The spectacular finding of Lokiarchaea and their kin in deep sea vents has opened a new vista on the origins of eukaryotes (Spang et al. 2015). These archaeal genomes reveal present-day organisms that have all the components needed for vesicular trafficking, including coat proteins and small G proteins. However, these trafficking components have not differentiated into the specific families of coat proteins (IFT and BBS complex subunits) and G proteins (Arls, Rabs, IFT22, IFT27) that are known to function in ciliary trafficking. Likewise, Lokiarchaeotes have actin-related sequences, but lack canonical eukaryotic actin and Arps. The available genomic sequences also lack homologs of the GTPase-activating proteins (GAPs) and guanine nucleotide exchange factors (GEFs) that regulate trafficking in modern eukaryotes, and, most important, have no obvious homologs of tubulin. Based on recent analysis of orthologous groups, proto-eukaryotes likely formed through acquisition of a large set of bacterial genes by an archaeote closely related to existing Lokiarchaeota, perhaps through multiple HGTs (Spang et al. 2015; Pittis and Gabaldon 2016) as indicated in Figure 2C. Then, at a much later time, endosymbiosis of an α proteobacterium in one descendant branch led to mitochondrial formation (Pittis and Gabaldon 2016). The Big Bang of eukaryotic diversification, which probably occurred about one billion years ago, may thus have been stimulated by the energetic and metabolic benefits conferred by mitochondria (Lane 2014).

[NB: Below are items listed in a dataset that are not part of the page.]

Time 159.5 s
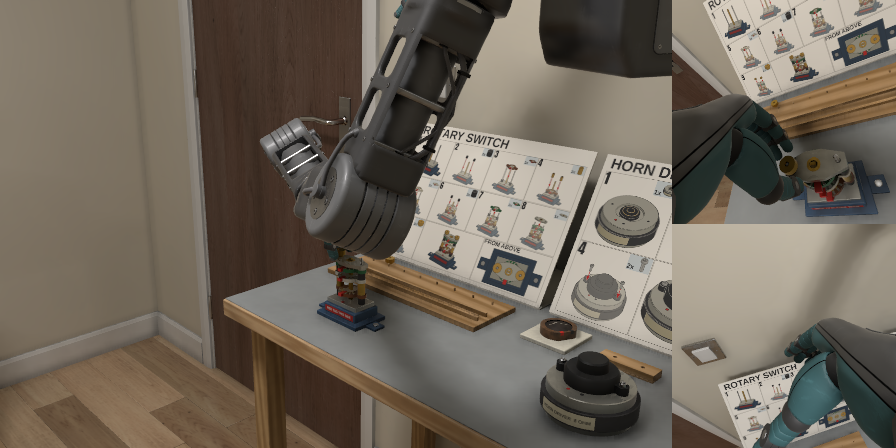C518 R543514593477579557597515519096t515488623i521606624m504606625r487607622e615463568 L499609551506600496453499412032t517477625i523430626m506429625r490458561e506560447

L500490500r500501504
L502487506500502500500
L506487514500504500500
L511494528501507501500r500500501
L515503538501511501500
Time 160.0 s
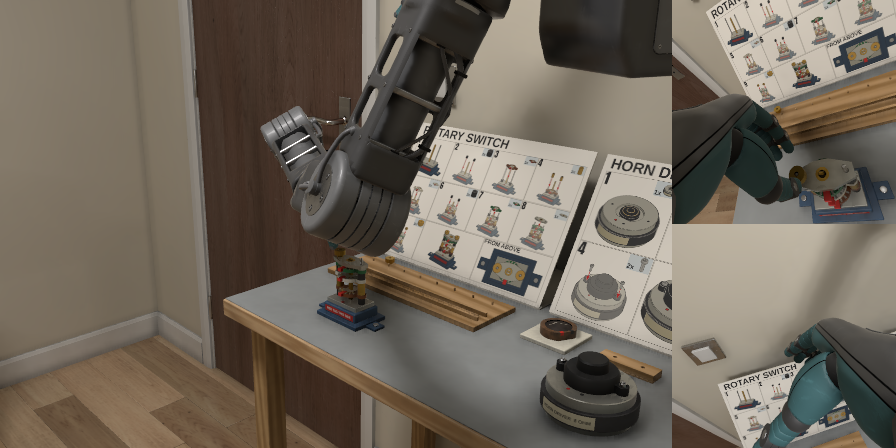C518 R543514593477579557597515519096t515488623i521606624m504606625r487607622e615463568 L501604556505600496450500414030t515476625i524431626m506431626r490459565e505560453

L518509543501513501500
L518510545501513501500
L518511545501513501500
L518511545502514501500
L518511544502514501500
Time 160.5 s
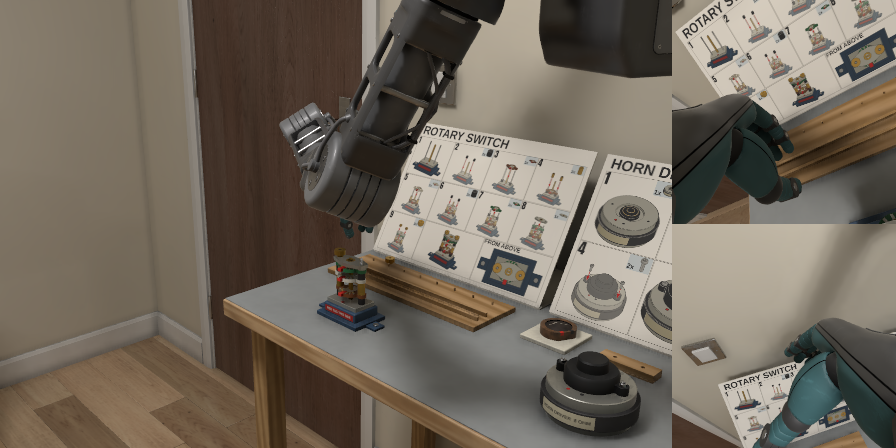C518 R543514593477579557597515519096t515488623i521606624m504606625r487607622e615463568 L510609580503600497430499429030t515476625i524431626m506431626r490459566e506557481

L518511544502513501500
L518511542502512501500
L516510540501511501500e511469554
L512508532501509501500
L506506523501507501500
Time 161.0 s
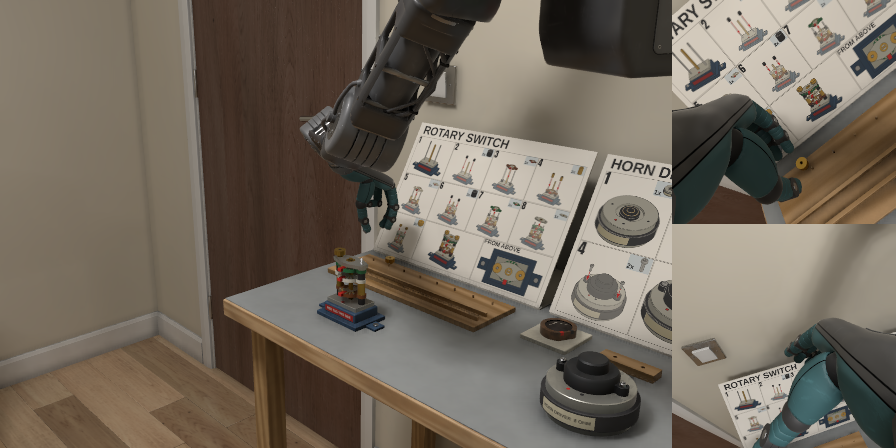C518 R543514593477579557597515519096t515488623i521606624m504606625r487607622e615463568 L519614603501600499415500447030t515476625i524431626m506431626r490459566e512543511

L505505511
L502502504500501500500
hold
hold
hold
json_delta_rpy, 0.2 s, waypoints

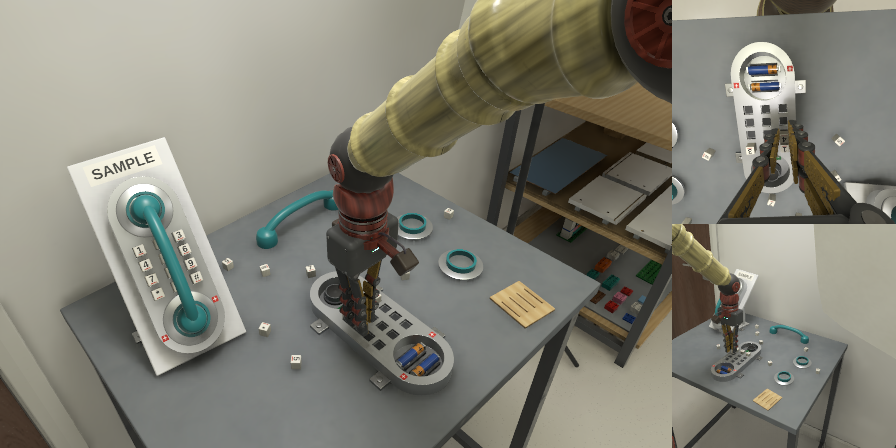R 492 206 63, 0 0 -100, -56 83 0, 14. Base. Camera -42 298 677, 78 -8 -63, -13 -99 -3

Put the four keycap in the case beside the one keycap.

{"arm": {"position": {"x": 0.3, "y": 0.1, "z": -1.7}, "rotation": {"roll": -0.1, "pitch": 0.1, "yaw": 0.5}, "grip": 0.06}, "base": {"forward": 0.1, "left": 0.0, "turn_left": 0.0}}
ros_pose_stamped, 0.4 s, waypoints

Because eukaryotic tubulins are not specifically more closely related to α-proteobacterial tubulin homologs than to tubulin homologs from other prokaryotes (Findeisen et al. 2014), an early HGT (perhaps one leading specifically to eukaryote formation, as in Fig. 2C) likely included a bacterial FtsZ homolog that became the ancestor of all tubulins. Duplication and diversification resulted in the full repertoire of tubulins of the LECA. Multiple tubulin-based motility mechanisms may have coexisted in divergent pre-LECA branches, with dominance of 9+2 cilia only occurring post-LECA. One apparent difficulty with this view is that if an ATP-rich intracellular environment is needed to drive ciliary motility (Chen et al. 2015), then mitochondria would need to already be present to support evolutionary selection of an energy-demanding motility mechanism. However, although abundant ATP might have been necessary to support initial selection of the many steps needed during cilia evolution, flagellated anaerobic (and virtually amitochondriate) organisms are known among both parasitic (e.g., Giardia) and free-living (e.g., Hexamita and Mastigamoeba) genera, so mitochondrial-based ATP formation is not essential for a cell to maintain flagellar function. Thus, an organism that had already evolved a primitive cilium might have had a selective advantage over competing organisms when its motility was further enhanced by acquisition of an endosymbiotic α-proteobacterial power source.

CONCLUDING REMARKS

The last eukaryotic common ancestor was a remarkably complex cell with motile cilia built on a typical 9+2 microtubule array, capable of gliding motility, beating motility, and display of sensory receptors. Genomic, metagenomic, and transcriptomic sequence analyses have revealed that most of the proteins present in cilia today were also present in this common ancestor, pushing the initial evolution of cilia into the interval between divergence of eukaryotes from archaeal prokaryotes and divergence of extant eukaryotic clades beginning about one billion years ago. Diversification into modern organisms may be traced by relatively subtle changes in ciliary architecture but by more radical changes in regulation of bending patterns and by many instances of reduction or loss of cilia. Ciliary based signaling through sensory receptors, although present ancestrally, has shown the greatest clade- and cell-type-specific expansion in the repertoire of these versatile organelles.